Lucien lay half-buried in ash and snow, his black coat torn, his silver hair matted with blood. One arm was twisted beneath him, and the other was curled protectively over his chest. But his eyes—his eyes were still open, still glowing faintly like dying embers.

"Eira," he whispered, voice raw.

She fell to her knees beside him. "You're alive. Gods—you're alive."

"I told you I was hard to kill."

He tried to smile. It came out as a grimace.

Eira gently brushed the blood from his cheek, her heart breaking at the sight of him. "What happened?"

"Summoned something ancient. A Shadow Wyrm. We weren't ready… Lost too many men."

His breathing hitched. She could hear the wheeze in his lungs—he was hurt badly. Too badly.

"We have to move him!" she called back to Ravien, who had just caught up.

Lucien gripped her wrist weakly. "No. Wait—"

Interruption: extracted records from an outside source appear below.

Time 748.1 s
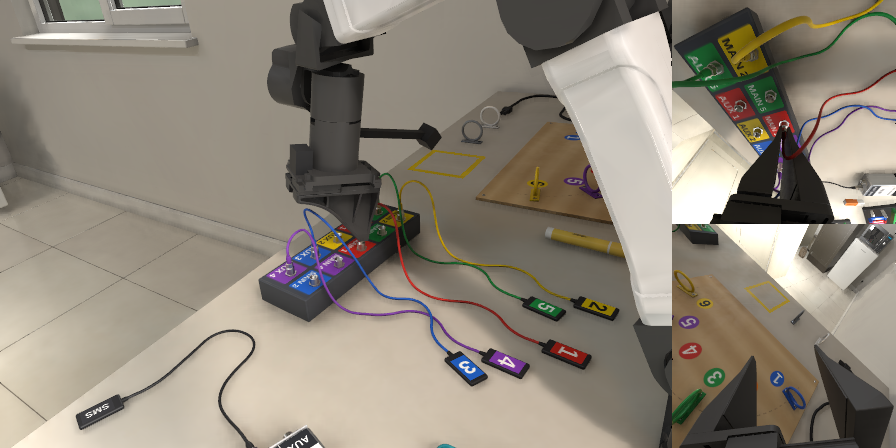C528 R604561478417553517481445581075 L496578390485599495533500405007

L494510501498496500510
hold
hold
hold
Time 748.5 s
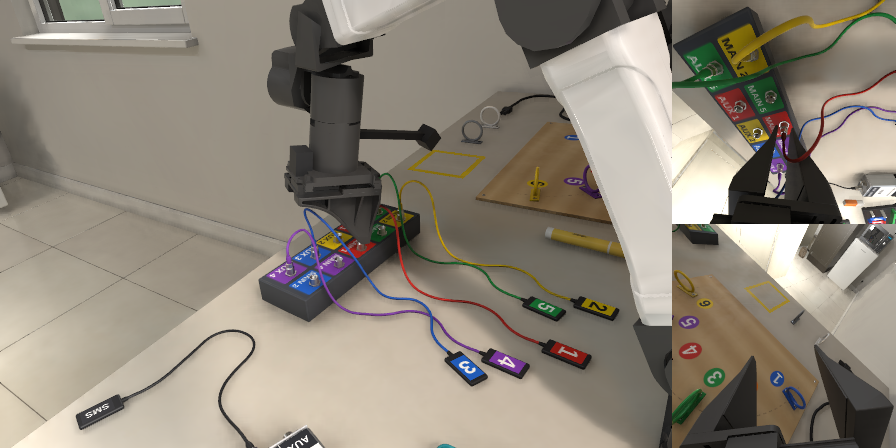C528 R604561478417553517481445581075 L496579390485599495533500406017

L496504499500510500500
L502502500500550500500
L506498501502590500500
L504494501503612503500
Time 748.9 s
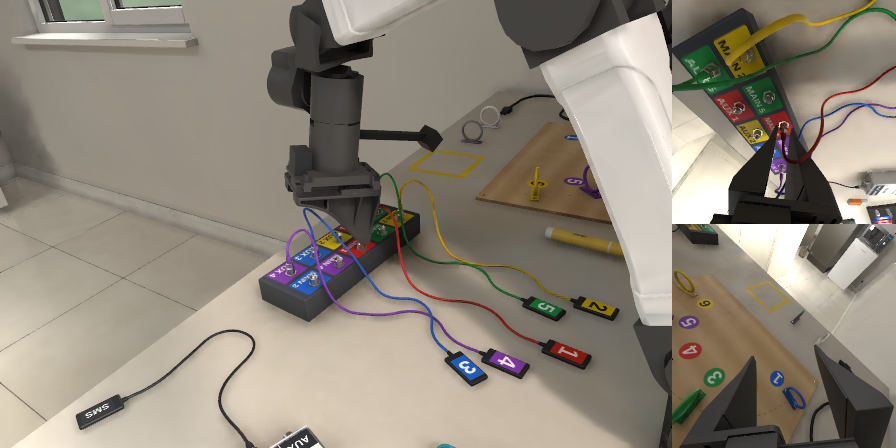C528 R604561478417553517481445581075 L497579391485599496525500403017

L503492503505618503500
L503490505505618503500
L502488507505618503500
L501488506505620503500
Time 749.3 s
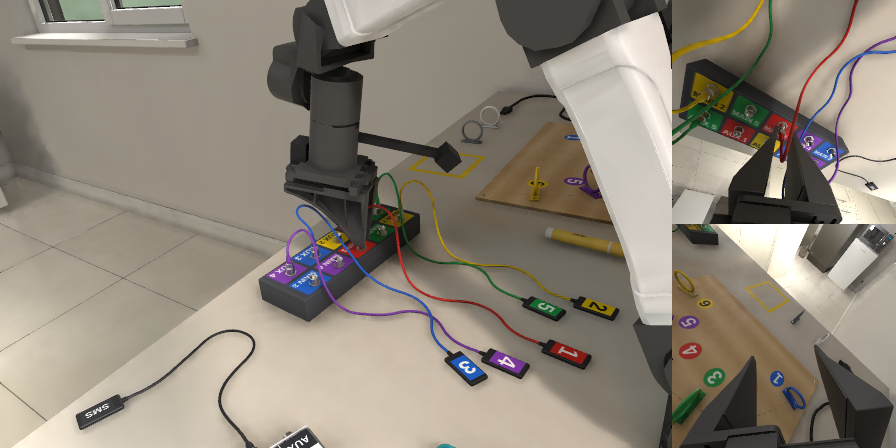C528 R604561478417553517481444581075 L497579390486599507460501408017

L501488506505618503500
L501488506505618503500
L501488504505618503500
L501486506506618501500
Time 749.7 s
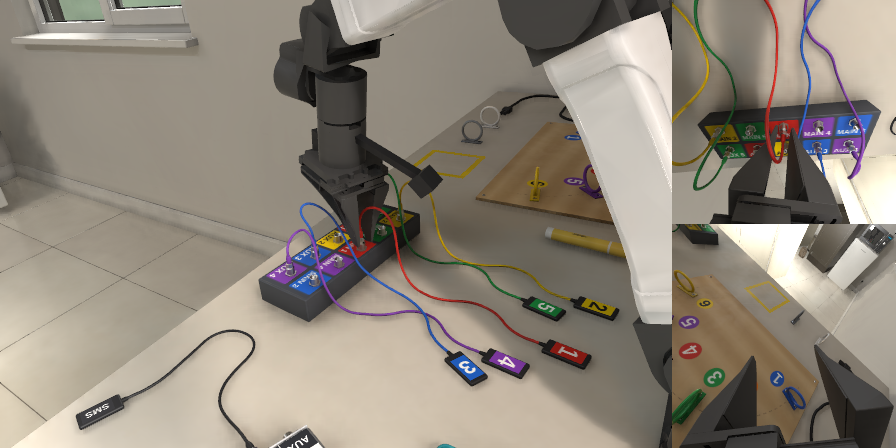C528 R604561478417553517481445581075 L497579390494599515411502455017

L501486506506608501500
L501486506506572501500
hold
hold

"You're bleeding. We don't have time."

"Listen—Eira—" He coughed. Blood splattered on his lips. "The beast… it's not dead."

She froze.

"What?"

"It went underground. Feeding on blood. Healing. It'll come back."

Eira looked to Ravien, whose face had gone pale. "We need to get him out of here now, help me get him up"

But even as she spoke, the ground trembled.

Not softly. Not subtly.

Like something enormous was waking beneath the earth.

A groan, like stone splitting. Then—a shriek.

It came from beneath them.

Eira's Crest burst into silver fire.

Lucien's eyes widened. "You're glowing."

"I remembered something," she said breathlessly. "I remembered us."

The light from her Crest flared, lighting the ridge in pure moonfire.

And from the cracked earth behind them, the beast rose again.

Tall as the treetops. Wings of shadow. A mouth filled with fire.

The Shadow Wyrm had returned.

Eira stood, heart pounding.

This time, she would not run. She summoned all her courage taking in a sharp breath waiting for what was to come.